Peter Hall, Buffalo Rising: Based on the 1982 Dustin Hoffman movie, the musical brings a modern sensibility to the stage, but the basic idea is still that NYC actor Michael Dorsey (Drew Becker) is so opinionated, demanding, and generally difficult to work with that his career is over. Nobody wants him, not even his agent. Then, as his good (but kinda crazy) friend Sandy (Payton Riley) has a meltdown after she's been denied a plum role (the nurse in the fictional "JULIET'S CURSE") Michael sees an opportunity. If nobody will hire Michael Dorsey, perhaps they'll hire "Dorothy Michaels" and so with wigs, costumes, and makeup, he reinvents himself as a woman, gets that role, and becomes the darling of Broadway. But just how long can he juggle all those balls?

Durham Performing Arts Center - Durham, NC

Jeffrey Kare, BroadwayWorld: Drew Becker gives a terrific performance as Michael Dorsey. In the beginning, he is full of determination to find himself employed as an actor. Though as the plot unfolds, he is able to learn about the consequences of his scheme. Whenever Drew is on stage as Dorothy Michaels, he looks and sounds fabulous. Credit for the looks must go to costume designer (and North Carolina native) William Ivey Long, make-up designer Angelina Avallone, and (the recently deceased) hair and wig designer Paul Huntley.

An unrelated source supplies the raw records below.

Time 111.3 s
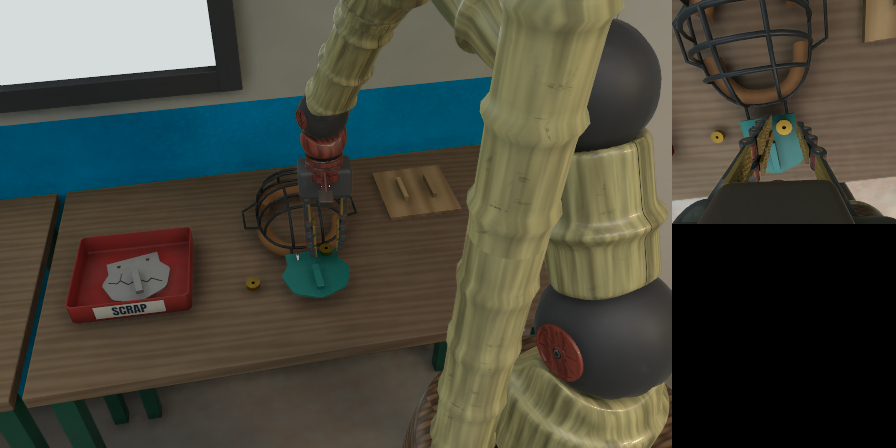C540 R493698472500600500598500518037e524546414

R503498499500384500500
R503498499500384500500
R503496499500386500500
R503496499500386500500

Bibi Miller, Spectacular Magazine: As the show's lead, Becker had some mighty big heels to fill - an Oscar-nominated Hoffman on screen, a Tony-winning Santino Fontana on stage. The copper-topped, rosy-cheeked tenor is a relatively fresh face in show biz. As Dorothy, Becker moves and poses daintily - despite being "built like a tractor." Her neutral stance vaguely resembles a ballerina's fourth position. There was no drawn-out "feminization" sequence (à la Mrs. Doubtfire) for Dorothy. Instead, Miss Michaels simply glid onto the stage, the epitome of class.

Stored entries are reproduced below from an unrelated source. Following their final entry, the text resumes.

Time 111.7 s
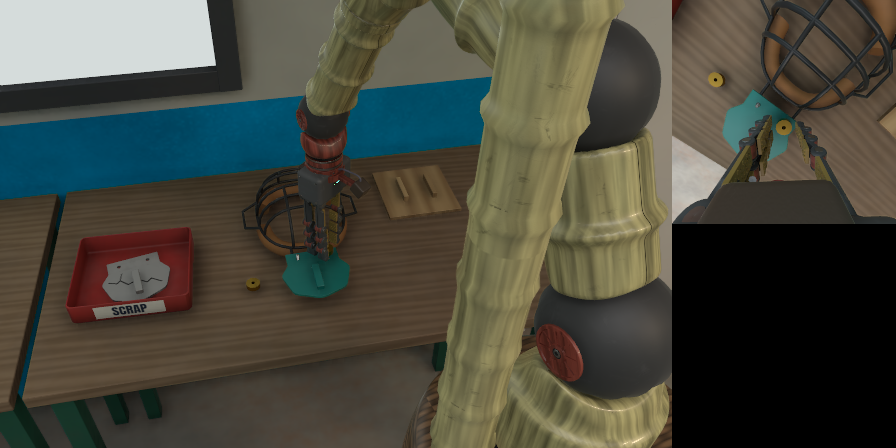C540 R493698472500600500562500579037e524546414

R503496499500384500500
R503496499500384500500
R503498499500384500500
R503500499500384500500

Susie Potter, Triangle Arts and Entertainment: Unafraid to pick on and to pick apart its own medium and its consumptive nature, Tootsie says a lot, while still managing to be light, frothy, and fully enjoyable. Fun choreography from Denis Jones and a cute, cartoonish set by Christine Peters, all under the direction of Dave Solomon, come together with strong performances to take a fun show and make it something more.